И Савелий сжал кулаки. Он все еще был сильным. Но это снова не имело значения.
Жизнь его теперь зависела от матери. А он хотел зависеть от поварихи Наташи и Машкиного мужа.
Он доверял им, потому что они у него украли. И он представлял себе размеры их любого другого воровства. И эти размеры его не пугали. Другой Машки у него не было, а продуктов и невинности – не жалко. Что было, что не было… Пусть.
Ему все время хотелось есть.
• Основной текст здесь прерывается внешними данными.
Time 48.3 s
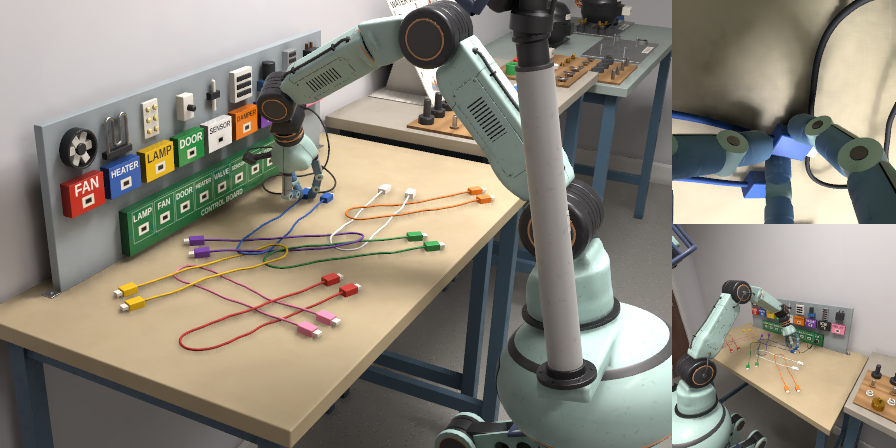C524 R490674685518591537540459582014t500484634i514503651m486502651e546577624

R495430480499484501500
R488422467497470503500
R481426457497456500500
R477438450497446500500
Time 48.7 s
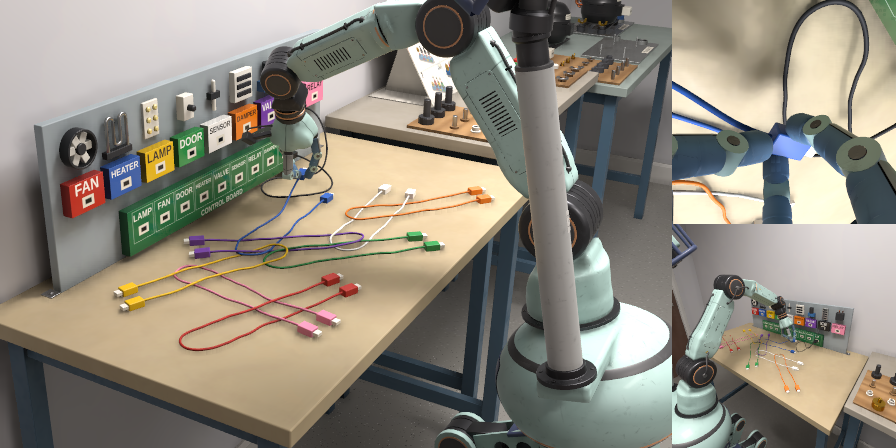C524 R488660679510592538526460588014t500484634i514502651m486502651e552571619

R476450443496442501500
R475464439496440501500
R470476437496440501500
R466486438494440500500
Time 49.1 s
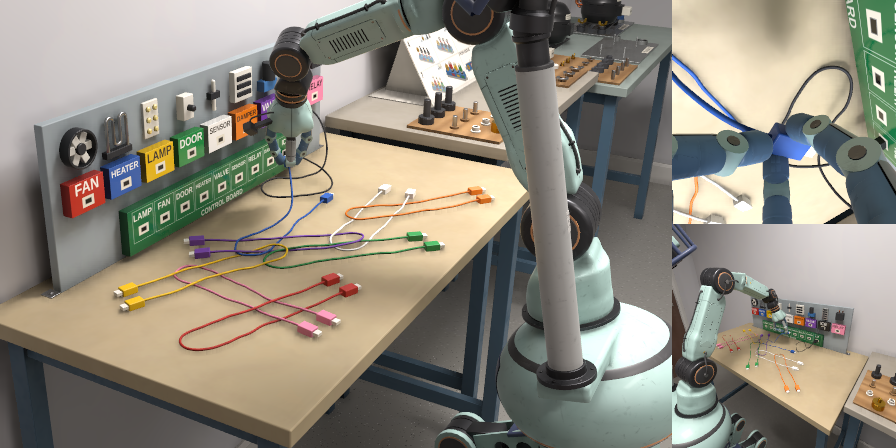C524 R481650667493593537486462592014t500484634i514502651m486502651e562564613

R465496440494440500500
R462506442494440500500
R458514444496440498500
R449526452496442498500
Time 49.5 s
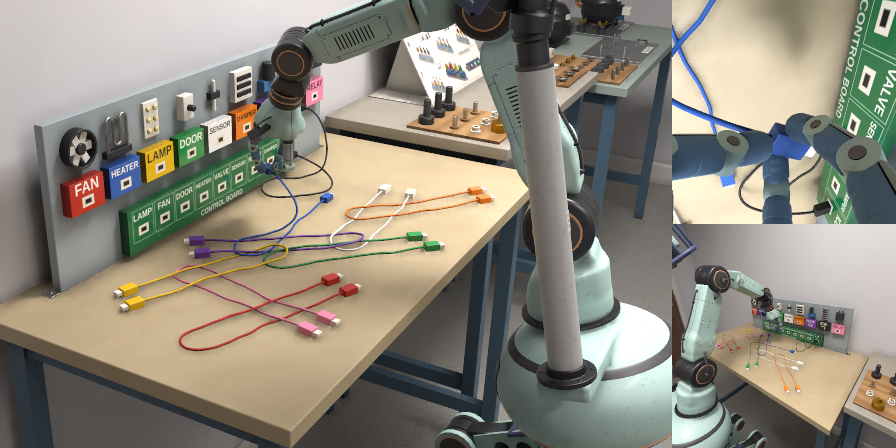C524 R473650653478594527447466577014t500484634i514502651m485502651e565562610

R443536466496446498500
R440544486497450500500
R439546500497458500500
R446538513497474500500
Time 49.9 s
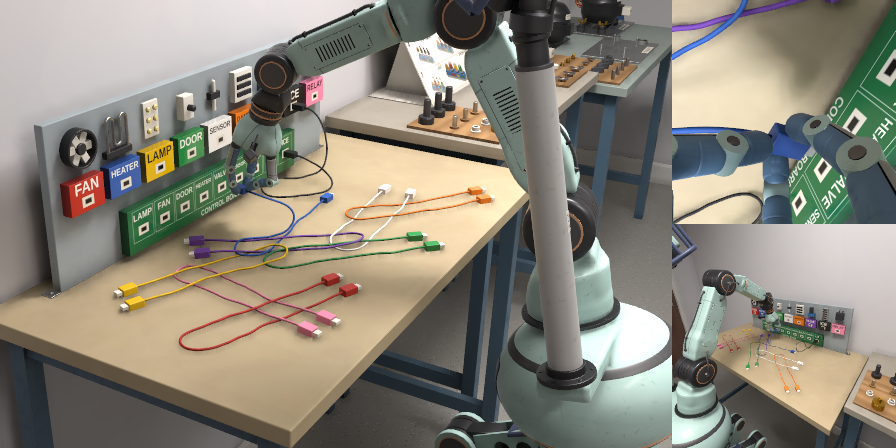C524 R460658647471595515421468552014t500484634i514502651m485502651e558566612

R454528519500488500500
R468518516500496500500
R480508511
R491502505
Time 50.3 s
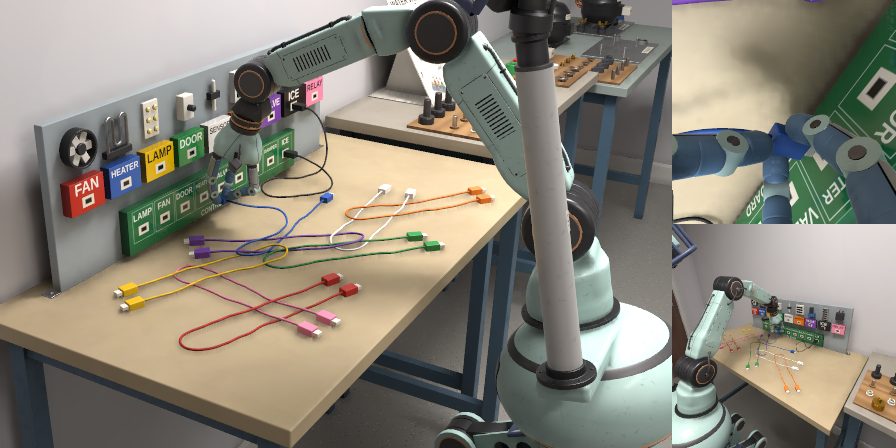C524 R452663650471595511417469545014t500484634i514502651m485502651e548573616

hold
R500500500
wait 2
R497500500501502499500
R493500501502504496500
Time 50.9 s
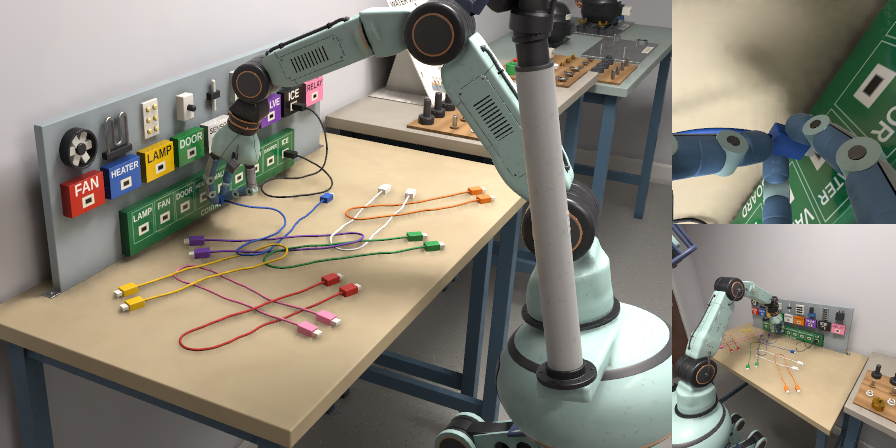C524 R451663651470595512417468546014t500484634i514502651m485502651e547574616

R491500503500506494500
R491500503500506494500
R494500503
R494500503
Он подозревал, что виной тому таблетки. И из-за этого невиданного аппетита, а не из-за возможности выздороветь, принимал их.
Машкиного мужа звали Федором. У него были крепкая сухая ладонь и тяжелые шаги. Он пах бензином, травой и асфальтом, на который упали первые капли дождя. В его голосе не было жалости. Скорее всего, он уже успел устать от Машки. А потому на Савелия был сердит.
Федор приносил пользу: азбуку Брайля, плеер, аудиокниги, самоучитель по плетению корзин, кнопки быстрого вызова. Он купил Савелию большой мобильный телефон, скорее всего ворованный и старый, зато удобный для пальцев.